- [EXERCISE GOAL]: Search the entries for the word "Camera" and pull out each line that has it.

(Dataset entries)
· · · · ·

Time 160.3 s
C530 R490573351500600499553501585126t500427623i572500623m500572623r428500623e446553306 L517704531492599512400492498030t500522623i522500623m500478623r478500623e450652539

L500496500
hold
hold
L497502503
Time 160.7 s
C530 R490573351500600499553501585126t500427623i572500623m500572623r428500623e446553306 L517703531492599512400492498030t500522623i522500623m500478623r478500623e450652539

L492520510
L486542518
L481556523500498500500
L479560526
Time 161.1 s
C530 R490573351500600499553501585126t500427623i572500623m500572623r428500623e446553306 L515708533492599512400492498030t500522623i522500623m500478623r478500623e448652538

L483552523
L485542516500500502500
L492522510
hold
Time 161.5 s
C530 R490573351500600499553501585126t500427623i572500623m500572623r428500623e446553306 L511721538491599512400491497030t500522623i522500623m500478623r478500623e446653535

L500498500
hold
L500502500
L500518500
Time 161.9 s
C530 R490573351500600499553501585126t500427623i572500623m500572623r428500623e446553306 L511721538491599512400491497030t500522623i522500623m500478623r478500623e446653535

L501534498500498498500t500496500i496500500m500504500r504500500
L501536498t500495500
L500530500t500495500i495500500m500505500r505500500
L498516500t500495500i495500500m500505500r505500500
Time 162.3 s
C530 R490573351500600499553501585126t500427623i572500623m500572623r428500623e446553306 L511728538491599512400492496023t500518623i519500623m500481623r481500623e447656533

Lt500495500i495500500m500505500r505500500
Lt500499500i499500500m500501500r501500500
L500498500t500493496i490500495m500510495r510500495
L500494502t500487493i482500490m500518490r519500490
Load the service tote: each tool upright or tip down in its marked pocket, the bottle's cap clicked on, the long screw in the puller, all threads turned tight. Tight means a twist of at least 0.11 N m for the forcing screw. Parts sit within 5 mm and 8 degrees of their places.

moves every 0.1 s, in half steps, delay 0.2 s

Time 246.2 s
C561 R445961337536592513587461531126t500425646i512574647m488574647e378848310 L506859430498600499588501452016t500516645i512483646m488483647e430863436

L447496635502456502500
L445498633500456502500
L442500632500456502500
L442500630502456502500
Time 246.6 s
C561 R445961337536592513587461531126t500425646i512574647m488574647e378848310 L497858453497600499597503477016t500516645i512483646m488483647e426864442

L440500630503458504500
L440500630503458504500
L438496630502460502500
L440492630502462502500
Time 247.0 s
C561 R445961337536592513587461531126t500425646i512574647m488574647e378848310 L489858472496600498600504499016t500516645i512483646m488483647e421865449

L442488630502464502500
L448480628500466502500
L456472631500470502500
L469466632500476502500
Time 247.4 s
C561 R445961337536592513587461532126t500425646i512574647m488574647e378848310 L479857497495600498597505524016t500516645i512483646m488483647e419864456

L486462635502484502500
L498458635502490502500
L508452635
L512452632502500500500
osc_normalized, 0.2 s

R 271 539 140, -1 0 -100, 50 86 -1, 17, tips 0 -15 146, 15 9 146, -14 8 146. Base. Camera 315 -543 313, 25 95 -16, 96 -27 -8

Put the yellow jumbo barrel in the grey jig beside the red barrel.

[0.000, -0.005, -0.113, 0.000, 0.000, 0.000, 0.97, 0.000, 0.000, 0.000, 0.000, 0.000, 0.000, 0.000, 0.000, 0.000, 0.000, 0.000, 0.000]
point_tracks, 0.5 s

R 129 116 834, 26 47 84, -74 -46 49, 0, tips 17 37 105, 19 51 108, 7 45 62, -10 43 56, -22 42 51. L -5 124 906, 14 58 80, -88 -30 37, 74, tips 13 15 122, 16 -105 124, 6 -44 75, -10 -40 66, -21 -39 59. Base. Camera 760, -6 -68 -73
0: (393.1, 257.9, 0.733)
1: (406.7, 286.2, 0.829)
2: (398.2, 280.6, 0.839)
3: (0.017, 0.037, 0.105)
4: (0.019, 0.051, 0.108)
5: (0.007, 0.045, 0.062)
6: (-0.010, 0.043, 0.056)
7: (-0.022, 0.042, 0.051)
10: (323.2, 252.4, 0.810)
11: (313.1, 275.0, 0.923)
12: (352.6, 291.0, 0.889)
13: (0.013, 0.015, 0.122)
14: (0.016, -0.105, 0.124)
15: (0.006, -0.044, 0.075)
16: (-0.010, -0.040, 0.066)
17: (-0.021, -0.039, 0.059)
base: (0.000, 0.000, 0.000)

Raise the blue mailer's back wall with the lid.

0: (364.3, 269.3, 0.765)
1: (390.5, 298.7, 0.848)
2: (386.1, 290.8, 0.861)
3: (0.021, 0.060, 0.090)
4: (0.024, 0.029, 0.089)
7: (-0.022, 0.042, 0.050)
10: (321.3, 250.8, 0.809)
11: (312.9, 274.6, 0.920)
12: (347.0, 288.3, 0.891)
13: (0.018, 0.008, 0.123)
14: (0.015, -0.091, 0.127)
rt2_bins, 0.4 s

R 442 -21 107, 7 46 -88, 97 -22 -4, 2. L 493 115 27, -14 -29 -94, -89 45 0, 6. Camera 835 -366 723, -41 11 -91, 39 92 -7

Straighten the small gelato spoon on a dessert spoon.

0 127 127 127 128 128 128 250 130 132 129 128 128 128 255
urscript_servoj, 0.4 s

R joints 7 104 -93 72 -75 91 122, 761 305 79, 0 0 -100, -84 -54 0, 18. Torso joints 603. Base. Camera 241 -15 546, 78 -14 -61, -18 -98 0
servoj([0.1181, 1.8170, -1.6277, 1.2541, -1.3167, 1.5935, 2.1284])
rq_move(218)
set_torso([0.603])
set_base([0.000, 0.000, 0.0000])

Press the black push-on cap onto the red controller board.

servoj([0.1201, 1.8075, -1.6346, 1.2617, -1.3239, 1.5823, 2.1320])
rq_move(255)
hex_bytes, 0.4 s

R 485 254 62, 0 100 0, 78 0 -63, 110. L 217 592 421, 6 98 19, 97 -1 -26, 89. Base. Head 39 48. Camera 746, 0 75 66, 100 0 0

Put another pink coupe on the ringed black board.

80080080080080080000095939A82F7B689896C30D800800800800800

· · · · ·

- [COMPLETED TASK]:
R 271 539 140, -1 0 -100, 50 86 -1, 17, tips 0 -15 146, 15 9 146, -14 8 146. Base. Camera 315 -543 313, 25 95 -16, 96 -27 -8
R 129 116 834, 26 47 84, -74 -46 49, 0, tips 17 37 105, 19 51 108, 7 45 62, -10 43 56, -22 42 51. L -5 124 906, 14 58 80, -88 -30 37, 74, tips 13 15 122, 16 -105 124, 6 -44 75, -10 -40 66, -21 -39 59. Base. Camera 760, -6 -68 -73
R 442 -21 107, 7 46 -88, 97 -22 -4, 2. L 493 115 27, -14 -29 -94, -89 45 0, 6. Camera 835 -366 723, -41 11 -91, 39 92 -7
R joints 7 104 -93 72 -75 91 122, 761 305 79, 0 0 -100, -84 -54 0, 18. Torso joints 603. Base. Camera 241 -15 546, 78 -14 -61, -18 -98 0
R 485 254 62, 0 100 0, 78 0 -63, 110. L 217 592 421, 6 98 19, 97 -1 -26, 89. Base. Head 39 48. Camera 746, 0 75 66, 100 0 0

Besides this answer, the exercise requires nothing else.